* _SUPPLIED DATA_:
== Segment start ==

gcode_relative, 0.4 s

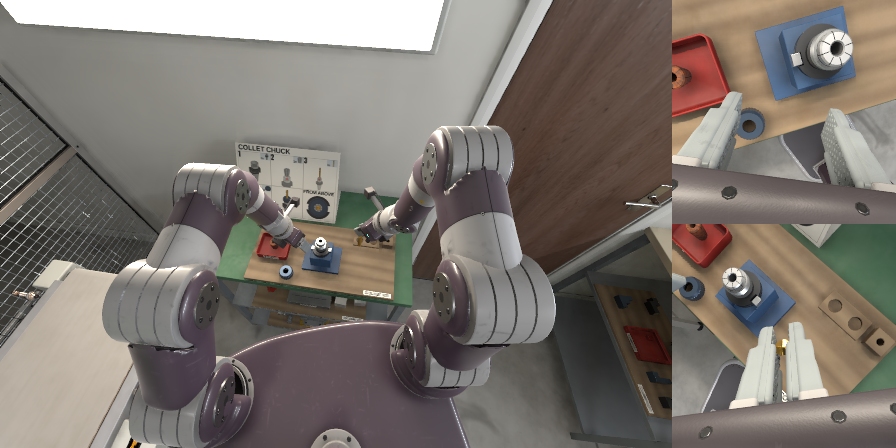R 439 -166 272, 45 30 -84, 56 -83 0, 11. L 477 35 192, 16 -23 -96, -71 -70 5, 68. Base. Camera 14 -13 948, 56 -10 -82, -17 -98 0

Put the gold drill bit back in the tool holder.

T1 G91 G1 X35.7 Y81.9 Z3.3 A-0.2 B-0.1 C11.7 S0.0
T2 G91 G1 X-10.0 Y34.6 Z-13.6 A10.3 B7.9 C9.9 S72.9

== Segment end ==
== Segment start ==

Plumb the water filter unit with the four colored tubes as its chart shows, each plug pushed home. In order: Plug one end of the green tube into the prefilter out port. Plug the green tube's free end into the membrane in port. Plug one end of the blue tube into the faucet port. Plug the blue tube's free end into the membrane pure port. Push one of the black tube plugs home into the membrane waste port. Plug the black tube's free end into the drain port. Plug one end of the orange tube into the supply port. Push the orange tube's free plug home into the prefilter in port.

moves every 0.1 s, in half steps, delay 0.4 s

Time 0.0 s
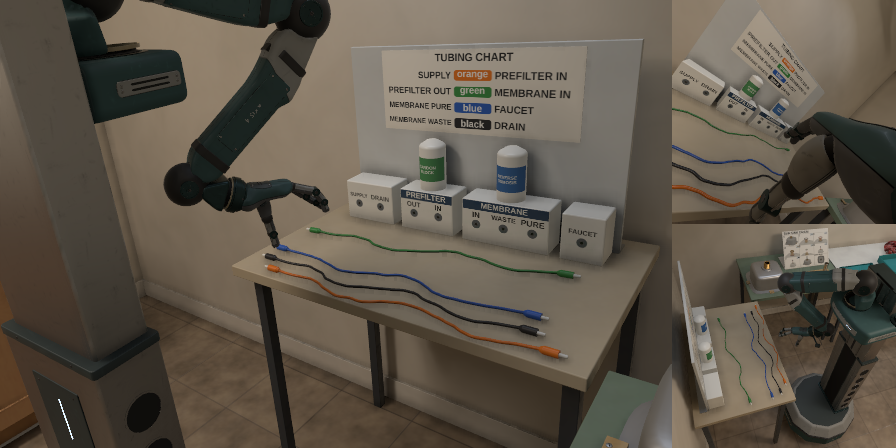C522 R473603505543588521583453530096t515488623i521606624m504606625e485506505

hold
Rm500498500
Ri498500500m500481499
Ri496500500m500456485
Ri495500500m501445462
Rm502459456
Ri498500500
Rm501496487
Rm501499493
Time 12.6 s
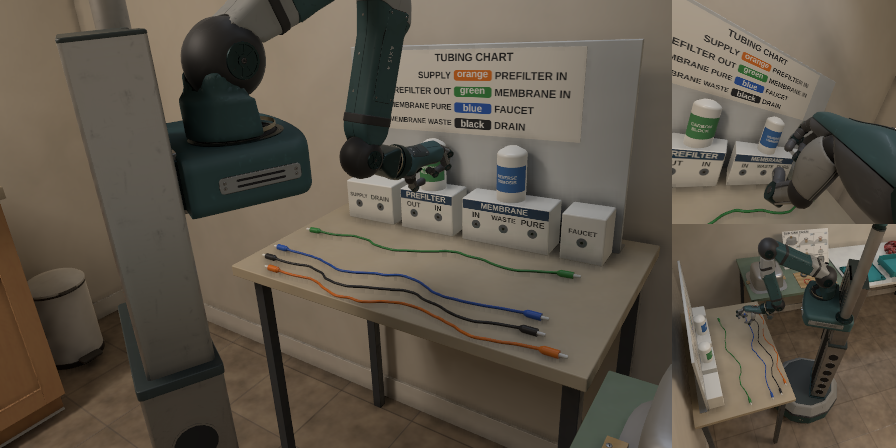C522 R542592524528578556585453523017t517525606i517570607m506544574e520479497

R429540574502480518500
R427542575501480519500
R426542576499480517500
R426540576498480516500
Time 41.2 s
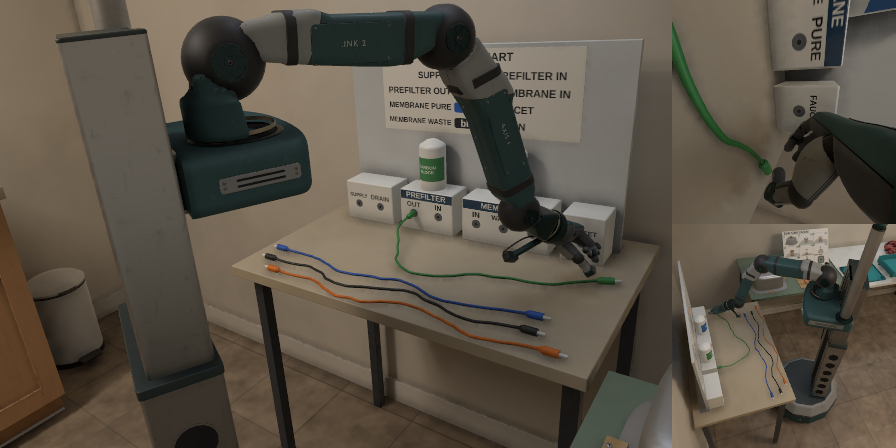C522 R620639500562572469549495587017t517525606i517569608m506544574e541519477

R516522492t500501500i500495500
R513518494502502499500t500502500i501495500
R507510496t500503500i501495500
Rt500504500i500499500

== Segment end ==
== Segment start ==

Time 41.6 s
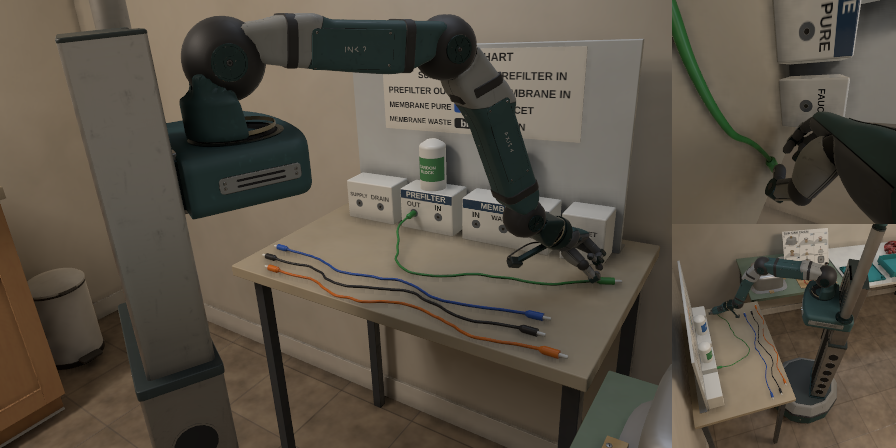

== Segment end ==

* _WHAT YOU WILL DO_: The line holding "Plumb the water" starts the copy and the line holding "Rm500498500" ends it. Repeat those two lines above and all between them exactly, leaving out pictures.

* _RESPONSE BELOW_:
Plumb the water filter unit with the four colored tubes as its chart shows, each plug pushed home. In order: Plug one end of the green tube into the prefilter out port. Plug the green tube's free end into the membrane in port. Plug one end of the blue tube into the faucet port. Plug the blue tube's free end into the membrane pure port. Push one of the black tube plugs home into the membrane waste port. Plug the black tube's free end into the drain port. Plug one end of the orange tube into the supply port. Push the orange tube's free plug home into the prefilter in port.

moves every 0.1 s, in half steps, delay 0.4 s

Time 0.0 s
C522 R473603505543588521583453530096t515488623i521606624m504606625e485506505

hold
Rm500498500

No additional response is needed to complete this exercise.